One interesting outcome of the Covid pandemic has been the sharp rise in the phenomenon of the “staycation”. People have been forced to shun overseas travel, looking closer to home for their holidays and holiday accommodation, and all this has contributed to the flourishing of the Airbnb model of holiday letting.
At first glance we might just embrace these informal letting arrangements as a good example of people’s entrepreneurial spirit; part of the positive economic news as we emerge from Covid. Many across the holiday sector enjoyed high demand for accommodation (although holidaymakers felt the consequential rise in prices) and this was not just in hotels and traditional “B&Bs” but, also, at the newer, Airbnb end of the market.
There is much to consider when embarking on any letting business, questions such as whether or not planning permission is needed; health and safety issues; rates; insurance and lease covenants (which may prohibit short or long-term letting). A recent appeal decision – arising in respect of the Community Infrastructure Levy (“CIL”) but relevant to this topic – has also raised afresh the planning law question: which Use Class is the correct one for a property used as a holiday let?
What is the correct Use Class for holiday lets?
When a property which is usually occupied as a residence, in the ordinary sense, is put to use as a short-term holiday let, you do not need to be a legal expert to see that there is, in practice, a qualitative change in the use of the property. Neighbours of adjoining properties are often acutely aware of the shift, whether it be the regular checking in and out of new arrivals, increased use of communal areas (a common complaint) or (in the worst cases) the noise of high-spirited holidaymakers enjoying themselves.
Any planning lawyer can tell you that the “normal” residential use of a property, occupied as a home on a permanent basis, comes within Use Class C3. This applies whether or not it is owned freehold or leasehold. It is sometimes thought that holiday lets fit more happily within Use Class C1, which is ordinarily thought of as a hotel use. If that were correct, it would of course mean that planning permission was required for the change. However, uses within Class C1 are associated with a high level of ancillary services provided with the accommodation like food and laundry, not just room cleaning and changing bed linen as is normally the case with an Airbnb.
The CIL appeal
The CIL appeal referred to above determined that a property used exclusively for holiday lets, in the particular circumstances of that case, was indeed a use within C3. Planning permission was not needed and there was an initial sigh of relief, no doubt, on the part of the owner. However, there was a significant sting in the tail. Although there was found to be no change in Use Class, this meant, in this case, an unexpected liability to CIL. By contrast, no CIL would have been payable for a C1 use.

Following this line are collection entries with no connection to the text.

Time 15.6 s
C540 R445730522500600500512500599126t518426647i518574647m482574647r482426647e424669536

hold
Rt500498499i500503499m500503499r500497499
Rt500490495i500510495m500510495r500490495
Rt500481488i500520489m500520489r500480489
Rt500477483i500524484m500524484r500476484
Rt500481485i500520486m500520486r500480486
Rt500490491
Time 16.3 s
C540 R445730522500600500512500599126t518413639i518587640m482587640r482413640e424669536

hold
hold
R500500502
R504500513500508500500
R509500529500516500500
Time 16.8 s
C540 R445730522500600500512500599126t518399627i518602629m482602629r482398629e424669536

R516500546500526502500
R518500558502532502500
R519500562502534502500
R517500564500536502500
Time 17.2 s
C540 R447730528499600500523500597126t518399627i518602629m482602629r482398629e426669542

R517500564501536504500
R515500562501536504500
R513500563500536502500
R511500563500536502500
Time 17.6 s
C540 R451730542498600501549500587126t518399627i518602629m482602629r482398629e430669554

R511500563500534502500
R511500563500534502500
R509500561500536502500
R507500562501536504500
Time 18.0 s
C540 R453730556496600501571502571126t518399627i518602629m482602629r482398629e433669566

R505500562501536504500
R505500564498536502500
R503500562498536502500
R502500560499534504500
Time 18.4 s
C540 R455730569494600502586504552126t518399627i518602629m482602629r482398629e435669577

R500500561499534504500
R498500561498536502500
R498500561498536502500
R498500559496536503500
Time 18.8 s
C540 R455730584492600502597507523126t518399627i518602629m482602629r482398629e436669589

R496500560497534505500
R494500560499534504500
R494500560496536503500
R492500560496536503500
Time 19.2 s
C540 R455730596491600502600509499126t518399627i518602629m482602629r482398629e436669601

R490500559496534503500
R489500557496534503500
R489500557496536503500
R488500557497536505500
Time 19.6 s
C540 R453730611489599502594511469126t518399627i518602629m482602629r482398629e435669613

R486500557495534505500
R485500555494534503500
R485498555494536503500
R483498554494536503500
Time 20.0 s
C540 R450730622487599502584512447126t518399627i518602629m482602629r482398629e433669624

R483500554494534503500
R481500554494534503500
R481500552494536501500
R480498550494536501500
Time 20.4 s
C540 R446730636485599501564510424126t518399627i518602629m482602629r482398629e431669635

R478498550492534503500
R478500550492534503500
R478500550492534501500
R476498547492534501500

This does seem to be another example of one of the ways in which planning law is somewhat out of date. It should fall to policy makers to consider creating a Use Class that better reflects current practice in the market (as was done with the creation of the new Use Class E). In the meantime, those who wish to take advantage of the fashion for informal short term lets should make sure they have checked – and ticked – all the relevant legal boxes.